Tiziana Di Matteo

Speaker Biography

Tiziana Di Matteo is Professor of Econophysics. A trained physicist, she took her degree and PhD from the University of Salerno in Italy before assuming research roles at universities in Australia and Britain. She works in the Department of Mathematics at KCL in Econophysics, complex systems, complex networks and Data science. She has authored over 100 papers and gave invited and keynote talks at major international conferences in the US, across Europe and Asia, making her one of the world’s leaders in this field. She is member of the External Faculty of the Complexity Science Hub in Vienna, Member of the UCL Centre for Blockchain Technologies, Member of the Board of the Complex System Laboratory, Member of the Council and of the executive committee of the Complex Systems Society. She is Member of the Board of Directors of the Museo Storico della Fisica e Centro Studi e Ricerche “E. Fermi”. She is Editor-in-Chief for the Journal Advances in Mathematical Physics, Main Editor of Physica A, Editor of the European Physical Journal B, Editor of the Artificial Intelligence in Finance journal and Guest Editor of several other volumes. She has been Editor-in-Chief for the Journal of Network Theory in Finance. She is Co-founder of the Econophysics Network. She has been consultant for the Financial Services Authority, several hedge funds and companies.

Talk Abstract

In this talk I will briefly give you a broad overview of the state of the art in Econophysics: a discipline that has already a rich history and even controversial trends and I will discuss how tools used within Econophysics might be useful for data scientists at large. Data are everywhere and they carry information. Using, understanding and filtering such information has become a major activity across science, industry and society at large. It is therefore important to have tools that can analyse this information while it is generated and that can provide ways to reduce complexity and dimensionality while keeping the integrity of the dataset.  Information content and flow are often associated with large degrees of redundancy both in time (repeating and scaling patterns) and across different variables (similarity, dependency and causality). Redundancy is often used to convey strength to the meaning or, more simply, it is the signal of recurring patterns with high statistical significance and therefore important.

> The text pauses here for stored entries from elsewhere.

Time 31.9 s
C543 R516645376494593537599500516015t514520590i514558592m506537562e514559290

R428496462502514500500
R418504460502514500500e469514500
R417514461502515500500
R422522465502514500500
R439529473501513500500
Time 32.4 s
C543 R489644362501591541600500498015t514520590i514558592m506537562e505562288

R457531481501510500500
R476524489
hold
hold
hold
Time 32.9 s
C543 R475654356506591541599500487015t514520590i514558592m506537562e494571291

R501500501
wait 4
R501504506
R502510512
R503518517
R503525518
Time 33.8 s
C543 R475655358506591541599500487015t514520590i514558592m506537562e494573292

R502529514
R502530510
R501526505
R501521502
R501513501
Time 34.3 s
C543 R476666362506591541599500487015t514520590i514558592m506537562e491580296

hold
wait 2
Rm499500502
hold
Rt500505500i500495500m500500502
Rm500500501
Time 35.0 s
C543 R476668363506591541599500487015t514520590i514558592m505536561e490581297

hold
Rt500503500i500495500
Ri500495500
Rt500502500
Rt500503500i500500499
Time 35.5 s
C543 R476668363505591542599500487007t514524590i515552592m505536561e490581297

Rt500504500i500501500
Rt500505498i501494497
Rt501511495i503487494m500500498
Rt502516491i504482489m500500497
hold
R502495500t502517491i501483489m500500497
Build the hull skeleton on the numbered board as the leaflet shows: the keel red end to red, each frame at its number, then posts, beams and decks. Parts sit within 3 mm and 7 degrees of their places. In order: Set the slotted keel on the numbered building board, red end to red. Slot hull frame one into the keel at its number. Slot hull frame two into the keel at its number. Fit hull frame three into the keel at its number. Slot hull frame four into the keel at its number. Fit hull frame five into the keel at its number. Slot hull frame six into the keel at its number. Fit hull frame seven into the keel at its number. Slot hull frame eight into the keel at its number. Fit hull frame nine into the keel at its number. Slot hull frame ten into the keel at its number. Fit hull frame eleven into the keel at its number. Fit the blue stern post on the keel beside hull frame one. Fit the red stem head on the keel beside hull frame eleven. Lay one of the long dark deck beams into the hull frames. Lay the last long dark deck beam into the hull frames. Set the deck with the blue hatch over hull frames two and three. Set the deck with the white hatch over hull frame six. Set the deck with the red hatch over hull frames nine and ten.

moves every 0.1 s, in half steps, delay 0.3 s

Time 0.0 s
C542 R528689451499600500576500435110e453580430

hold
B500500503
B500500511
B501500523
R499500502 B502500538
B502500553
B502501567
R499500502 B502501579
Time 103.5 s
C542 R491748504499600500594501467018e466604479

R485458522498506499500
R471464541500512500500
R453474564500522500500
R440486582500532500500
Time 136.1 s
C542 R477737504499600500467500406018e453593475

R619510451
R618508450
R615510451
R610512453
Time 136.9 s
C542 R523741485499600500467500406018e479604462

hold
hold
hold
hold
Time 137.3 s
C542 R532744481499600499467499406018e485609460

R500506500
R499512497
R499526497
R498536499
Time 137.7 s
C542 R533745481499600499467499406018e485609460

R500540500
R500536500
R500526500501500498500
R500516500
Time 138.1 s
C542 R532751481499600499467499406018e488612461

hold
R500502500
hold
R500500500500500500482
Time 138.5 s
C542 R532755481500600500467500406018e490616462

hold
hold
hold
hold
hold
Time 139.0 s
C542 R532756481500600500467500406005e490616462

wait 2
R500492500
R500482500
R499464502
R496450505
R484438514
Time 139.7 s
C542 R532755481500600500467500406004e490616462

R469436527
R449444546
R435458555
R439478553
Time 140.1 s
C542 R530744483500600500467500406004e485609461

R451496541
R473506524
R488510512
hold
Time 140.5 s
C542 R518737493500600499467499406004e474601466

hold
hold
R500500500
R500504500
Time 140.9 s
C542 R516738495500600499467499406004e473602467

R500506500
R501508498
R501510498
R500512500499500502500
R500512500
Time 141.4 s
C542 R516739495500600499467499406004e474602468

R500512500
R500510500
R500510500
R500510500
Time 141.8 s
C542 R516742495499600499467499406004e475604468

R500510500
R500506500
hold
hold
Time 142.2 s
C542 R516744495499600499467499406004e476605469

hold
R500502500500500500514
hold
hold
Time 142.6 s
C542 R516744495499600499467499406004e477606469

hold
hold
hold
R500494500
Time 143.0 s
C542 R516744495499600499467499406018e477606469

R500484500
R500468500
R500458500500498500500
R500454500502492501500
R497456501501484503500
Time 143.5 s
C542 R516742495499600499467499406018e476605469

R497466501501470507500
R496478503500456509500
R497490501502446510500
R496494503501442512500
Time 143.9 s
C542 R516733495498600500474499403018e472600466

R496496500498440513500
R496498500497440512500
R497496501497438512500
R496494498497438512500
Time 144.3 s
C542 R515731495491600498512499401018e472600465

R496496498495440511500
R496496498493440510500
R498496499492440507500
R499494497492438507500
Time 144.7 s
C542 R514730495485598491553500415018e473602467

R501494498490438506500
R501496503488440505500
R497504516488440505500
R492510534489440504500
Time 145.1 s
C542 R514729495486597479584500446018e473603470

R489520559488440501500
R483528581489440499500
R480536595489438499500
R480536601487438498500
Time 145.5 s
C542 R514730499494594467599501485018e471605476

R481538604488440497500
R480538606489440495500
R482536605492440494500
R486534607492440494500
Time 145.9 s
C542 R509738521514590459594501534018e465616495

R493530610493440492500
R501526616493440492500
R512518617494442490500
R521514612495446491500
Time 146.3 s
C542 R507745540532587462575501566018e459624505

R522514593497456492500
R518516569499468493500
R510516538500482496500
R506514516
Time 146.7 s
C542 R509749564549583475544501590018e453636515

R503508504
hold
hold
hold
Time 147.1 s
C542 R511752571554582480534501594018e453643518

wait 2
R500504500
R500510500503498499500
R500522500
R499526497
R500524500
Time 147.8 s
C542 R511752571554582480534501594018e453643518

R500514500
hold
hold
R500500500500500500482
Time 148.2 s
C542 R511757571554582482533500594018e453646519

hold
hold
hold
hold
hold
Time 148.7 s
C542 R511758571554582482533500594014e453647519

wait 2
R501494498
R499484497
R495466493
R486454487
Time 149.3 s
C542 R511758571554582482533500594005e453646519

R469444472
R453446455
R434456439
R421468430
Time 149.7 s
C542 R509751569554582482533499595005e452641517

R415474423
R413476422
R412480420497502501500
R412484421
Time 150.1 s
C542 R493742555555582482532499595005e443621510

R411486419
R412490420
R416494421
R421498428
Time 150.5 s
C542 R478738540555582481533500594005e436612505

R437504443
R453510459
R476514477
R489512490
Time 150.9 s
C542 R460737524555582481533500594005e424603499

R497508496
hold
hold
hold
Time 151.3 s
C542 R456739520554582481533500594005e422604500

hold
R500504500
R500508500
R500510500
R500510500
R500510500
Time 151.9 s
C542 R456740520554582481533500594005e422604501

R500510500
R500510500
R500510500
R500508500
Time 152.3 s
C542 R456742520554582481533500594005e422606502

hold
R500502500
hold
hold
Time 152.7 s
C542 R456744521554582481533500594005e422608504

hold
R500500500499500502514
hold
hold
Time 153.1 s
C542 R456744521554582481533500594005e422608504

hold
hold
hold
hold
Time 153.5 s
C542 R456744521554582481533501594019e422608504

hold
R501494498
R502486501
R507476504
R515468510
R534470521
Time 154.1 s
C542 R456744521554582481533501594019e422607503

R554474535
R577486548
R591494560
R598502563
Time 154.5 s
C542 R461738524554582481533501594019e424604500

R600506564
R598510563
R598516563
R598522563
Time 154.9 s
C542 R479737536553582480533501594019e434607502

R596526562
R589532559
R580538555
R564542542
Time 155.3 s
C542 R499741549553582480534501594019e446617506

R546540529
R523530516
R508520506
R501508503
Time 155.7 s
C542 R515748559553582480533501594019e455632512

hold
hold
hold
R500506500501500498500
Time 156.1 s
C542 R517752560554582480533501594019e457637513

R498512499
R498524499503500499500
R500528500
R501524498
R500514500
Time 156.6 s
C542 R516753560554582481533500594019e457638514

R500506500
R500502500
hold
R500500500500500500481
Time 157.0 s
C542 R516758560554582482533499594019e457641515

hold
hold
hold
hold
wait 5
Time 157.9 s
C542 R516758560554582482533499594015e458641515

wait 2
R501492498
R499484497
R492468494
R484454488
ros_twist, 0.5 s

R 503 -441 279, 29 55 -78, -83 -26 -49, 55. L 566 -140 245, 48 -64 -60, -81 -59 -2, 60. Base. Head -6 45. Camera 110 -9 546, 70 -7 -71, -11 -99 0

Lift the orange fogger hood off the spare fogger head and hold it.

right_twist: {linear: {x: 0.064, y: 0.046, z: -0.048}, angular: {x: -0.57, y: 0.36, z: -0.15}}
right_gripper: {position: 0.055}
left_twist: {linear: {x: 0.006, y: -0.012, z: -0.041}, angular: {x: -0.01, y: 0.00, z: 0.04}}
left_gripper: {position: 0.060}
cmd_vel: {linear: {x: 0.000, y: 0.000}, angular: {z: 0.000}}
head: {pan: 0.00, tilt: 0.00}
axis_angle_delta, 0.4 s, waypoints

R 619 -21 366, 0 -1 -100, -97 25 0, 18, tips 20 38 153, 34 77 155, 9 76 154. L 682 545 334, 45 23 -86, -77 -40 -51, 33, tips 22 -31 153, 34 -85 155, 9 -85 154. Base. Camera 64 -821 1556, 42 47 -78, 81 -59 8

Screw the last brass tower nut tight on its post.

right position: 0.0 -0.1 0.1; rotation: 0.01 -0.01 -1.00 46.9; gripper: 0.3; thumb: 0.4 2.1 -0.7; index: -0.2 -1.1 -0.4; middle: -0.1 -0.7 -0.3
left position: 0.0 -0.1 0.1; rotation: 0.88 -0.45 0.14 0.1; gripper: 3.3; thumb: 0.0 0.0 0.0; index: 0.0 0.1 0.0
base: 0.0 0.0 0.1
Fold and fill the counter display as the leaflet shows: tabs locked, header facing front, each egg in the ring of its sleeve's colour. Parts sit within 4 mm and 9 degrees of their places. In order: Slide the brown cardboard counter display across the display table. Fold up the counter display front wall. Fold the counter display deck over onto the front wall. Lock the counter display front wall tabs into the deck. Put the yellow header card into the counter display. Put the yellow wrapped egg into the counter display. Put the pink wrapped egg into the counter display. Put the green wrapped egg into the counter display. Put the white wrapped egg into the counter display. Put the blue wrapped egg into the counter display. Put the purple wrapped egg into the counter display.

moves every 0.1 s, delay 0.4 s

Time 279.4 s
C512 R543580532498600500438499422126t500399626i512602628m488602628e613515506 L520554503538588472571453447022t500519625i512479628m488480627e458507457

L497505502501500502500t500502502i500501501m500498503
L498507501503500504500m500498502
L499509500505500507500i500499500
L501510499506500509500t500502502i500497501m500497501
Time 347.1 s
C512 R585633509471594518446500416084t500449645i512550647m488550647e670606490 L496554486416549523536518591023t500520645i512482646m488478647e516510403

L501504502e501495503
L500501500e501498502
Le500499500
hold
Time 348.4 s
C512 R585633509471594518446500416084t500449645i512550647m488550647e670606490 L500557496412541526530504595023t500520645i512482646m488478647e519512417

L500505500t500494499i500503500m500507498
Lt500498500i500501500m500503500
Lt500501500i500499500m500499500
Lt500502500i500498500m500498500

In this talk I will show how such redundancy can be used to build an information-based network that retains the relevant part of the data-interdependency structure. The structure of this network is a representation of the information in the dataset and such information can be efficiently analysed by using network-theoretic tools. In particular I will introduce correlation-based information filtering networks tools and I will show that applications to financial data-sets can meaningfully identify industrial activities and structural market changes.

Finally, I will also show that filtered graphs are valuable tools for risk management and portfolio optimization too and they allow to construct probabilistic sparse modelling for financial systems that can be used for forecasting, stress testing and risk allocation.